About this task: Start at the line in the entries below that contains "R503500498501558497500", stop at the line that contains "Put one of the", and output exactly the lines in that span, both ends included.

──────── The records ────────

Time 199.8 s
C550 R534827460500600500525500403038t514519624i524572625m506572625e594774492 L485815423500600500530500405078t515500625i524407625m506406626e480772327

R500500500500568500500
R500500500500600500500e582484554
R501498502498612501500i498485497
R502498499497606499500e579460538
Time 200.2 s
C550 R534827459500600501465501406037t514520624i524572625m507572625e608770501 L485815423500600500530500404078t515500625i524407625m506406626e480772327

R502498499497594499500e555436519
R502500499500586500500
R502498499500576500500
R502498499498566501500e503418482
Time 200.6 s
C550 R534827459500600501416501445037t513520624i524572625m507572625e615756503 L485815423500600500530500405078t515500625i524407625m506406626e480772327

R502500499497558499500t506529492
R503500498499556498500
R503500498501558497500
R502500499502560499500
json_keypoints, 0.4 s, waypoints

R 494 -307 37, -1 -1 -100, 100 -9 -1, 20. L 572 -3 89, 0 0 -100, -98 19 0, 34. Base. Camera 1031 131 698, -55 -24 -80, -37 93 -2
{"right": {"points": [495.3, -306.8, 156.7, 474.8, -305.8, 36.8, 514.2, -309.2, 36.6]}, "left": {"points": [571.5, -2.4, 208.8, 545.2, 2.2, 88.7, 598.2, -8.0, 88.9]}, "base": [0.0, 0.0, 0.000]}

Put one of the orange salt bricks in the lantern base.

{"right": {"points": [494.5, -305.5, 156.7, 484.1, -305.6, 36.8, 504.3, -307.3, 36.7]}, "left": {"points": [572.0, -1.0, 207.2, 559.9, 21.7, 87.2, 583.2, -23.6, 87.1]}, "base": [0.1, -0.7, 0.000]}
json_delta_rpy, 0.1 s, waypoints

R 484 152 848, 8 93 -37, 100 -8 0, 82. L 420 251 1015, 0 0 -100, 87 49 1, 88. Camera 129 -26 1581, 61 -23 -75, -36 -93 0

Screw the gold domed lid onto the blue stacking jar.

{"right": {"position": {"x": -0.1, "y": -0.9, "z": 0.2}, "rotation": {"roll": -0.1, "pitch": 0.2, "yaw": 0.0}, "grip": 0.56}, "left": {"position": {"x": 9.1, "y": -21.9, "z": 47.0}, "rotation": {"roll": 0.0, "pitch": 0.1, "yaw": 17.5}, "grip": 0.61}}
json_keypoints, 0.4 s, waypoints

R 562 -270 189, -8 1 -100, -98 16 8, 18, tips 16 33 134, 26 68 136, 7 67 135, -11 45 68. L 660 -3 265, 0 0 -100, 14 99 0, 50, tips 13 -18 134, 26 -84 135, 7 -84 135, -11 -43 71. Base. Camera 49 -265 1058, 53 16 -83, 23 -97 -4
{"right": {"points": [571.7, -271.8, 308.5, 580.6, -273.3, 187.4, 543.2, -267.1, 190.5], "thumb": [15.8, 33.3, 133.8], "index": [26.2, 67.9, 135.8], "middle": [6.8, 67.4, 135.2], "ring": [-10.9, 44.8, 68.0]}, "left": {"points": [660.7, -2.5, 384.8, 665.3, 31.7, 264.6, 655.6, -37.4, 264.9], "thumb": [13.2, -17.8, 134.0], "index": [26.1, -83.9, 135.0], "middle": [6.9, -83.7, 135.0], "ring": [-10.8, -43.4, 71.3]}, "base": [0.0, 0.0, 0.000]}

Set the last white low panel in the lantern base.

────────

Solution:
R503500498501558497500
R502500499502560499500
json_keypoints, 0.4 s, waypoints

R 494 -307 37, -1 -1 -100, 100 -9 -1, 20. L 572 -3 89, 0 0 -100, -98 19 0, 34. Base. Camera 1031 131 698, -55 -24 -80, -37 93 -2
{"right": {"points": [495.3, -306.8, 156.7, 474.8, -305.8, 36.8, 514.2, -309.2, 36.6]}, "left": {"points": [571.5, -2.4, 208.8, 545.2, 2.2, 88.7, 598.2, -8.0, 88.9]}, "base": [0.0, 0.0, 0.000]}

Put one of the orange salt bricks in the lantern base.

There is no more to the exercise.